De leur côté, les Etats-Unis continuent à exercer un leadership à travers le monde. Toutefois et avec l’élection de Donald Trump, il est possible — certains disent même que c’est certain — que l’Amérique lâche l’Union européenne et valide les positions actuelles russes en Ukraine. En d’autre termes, l’Amérique de Biden a engagé l’Europe dans une guerre indirecte contre la Russie, pendant que l’Amérique de Trump se réconcilie avec le pays de Poutine.
Tout cela signifie que l’Otan n’aura plus autant d’importance que par le passé et pourrait même être menacée dans son existence. Cela signifie aussi que l’Amérique de Trump n’accordera plus cette garantie totale en cas de guerre contre la Russie. Cela signifie surtout que si l’Amérique renonçait à une partie de son leadership à couvrir l’Europe et à gérer l’ordre mondial, ce serait la fin de la mondialisation.
La mondialisation commençait déjà à être menacée par la multiplication des acteurs émergents, par la volonté de constituer le groupe des Brics et de le renforcer par l’émergence du géant chinois et par la guerre « économique » entre les USA et la Chine qui devra marquer les 30 prochaines années.

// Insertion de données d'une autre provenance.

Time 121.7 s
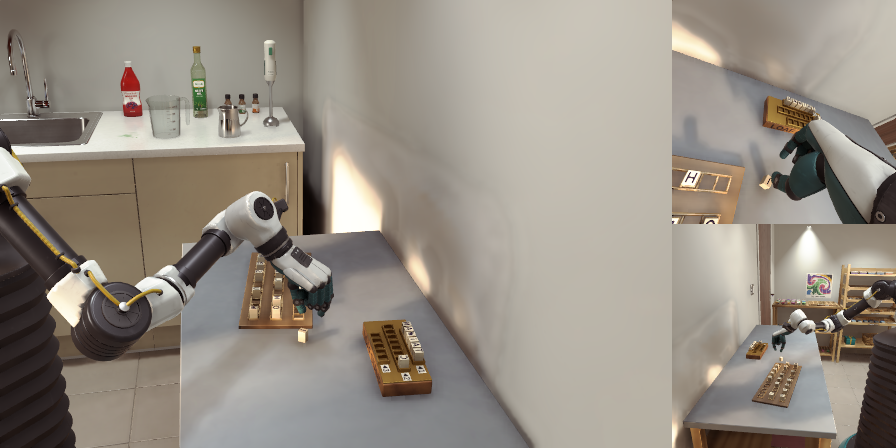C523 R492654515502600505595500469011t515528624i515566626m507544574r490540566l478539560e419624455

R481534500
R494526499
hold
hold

Récemment, s’est tenu le 11 novembre, en Arabie Saoudite, le sommet arabo-islamique où l’Iran était présent. Ce sommet a annoncé, par consensus, le refus des pays arabes et musulmans d’une attaque massive contre l’Iran et de la poursuite du processus de normalisation avec Israël, sans la création immédiate d’un Etat palestinien. Certes, beaucoup de réserves ont été émises dont celle de la Tunisie. Il n’en demeure pas moins que la position adoptée étant beaucoup plus ferme qu’avant, représente un changement de cap majeur de l’ensemble des pays arabo-musulmans. C’est donc une autre pierre lancée dans le jardin de la mondialisation.
Kaïs Saïed a eu raison de dire et de répéter que notre pays ne sera jamais dans les axes ni dans les clans et qu’il multipliera les alliances qui servent ses intérêts. Seul l’intérêt de la Tunisie sera le facteur favorisant l’essor des alliances stratégiques. D’où les contacts qu’il y a eu et qu’il y aura probablement avec des pays comme l’Arabie Saoudite, les Emirats, l’Egypte, l’Iran, la Chine, la Russie et également l’Europe et les Etats-Unis.
Que Trump ne serve plus de parapluie à l’Europe acte de fait le processus de la démondialisation. Et cet éclatement des ensembles, ce repli de chaque pays sur ses intérêts nationaux, c’est la voie de l’avenir qui semble avoir été bien anticipée par la Tunisie.